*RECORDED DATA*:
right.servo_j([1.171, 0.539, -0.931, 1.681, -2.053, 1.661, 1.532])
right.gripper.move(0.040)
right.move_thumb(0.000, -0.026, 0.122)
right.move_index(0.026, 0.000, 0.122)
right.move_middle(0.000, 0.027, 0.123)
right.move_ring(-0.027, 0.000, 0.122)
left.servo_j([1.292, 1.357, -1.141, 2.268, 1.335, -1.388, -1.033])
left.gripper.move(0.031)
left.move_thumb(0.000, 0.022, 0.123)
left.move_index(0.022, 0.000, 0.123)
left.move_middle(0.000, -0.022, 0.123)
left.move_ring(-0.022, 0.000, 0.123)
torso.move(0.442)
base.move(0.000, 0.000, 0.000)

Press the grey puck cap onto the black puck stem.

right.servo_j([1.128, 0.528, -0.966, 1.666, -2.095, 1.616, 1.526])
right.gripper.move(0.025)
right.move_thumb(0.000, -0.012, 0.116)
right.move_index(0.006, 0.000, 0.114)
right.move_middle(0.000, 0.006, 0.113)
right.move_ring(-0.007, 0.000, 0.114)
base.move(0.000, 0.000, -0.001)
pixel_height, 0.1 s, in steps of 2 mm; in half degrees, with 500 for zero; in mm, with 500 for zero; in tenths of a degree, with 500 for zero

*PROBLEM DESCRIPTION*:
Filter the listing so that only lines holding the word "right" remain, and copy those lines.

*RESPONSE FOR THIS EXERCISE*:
right.servo_j([1.171, 0.539, -0.931, 1.681, -2.053, 1.661, 1.532])
right.gripper.move(0.040)
right.move_thumb(0.000, -0.026, 0.122)
right.move_index(0.026, 0.000, 0.122)
right.move_middle(0.000, 0.027, 0.123)
right.move_ring(-0.027, 0.000, 0.122)
right.servo_j([1.128, 0.528, -0.966, 1.666, -2.095, 1.616, 1.526])
right.gripper.move(0.025)
right.move_thumb(0.000, -0.012, 0.116)
right.move_index(0.006, 0.000, 0.114)
right.move_middle(0.000, 0.006, 0.113)
right.move_ring(-0.007, 0.000, 0.114)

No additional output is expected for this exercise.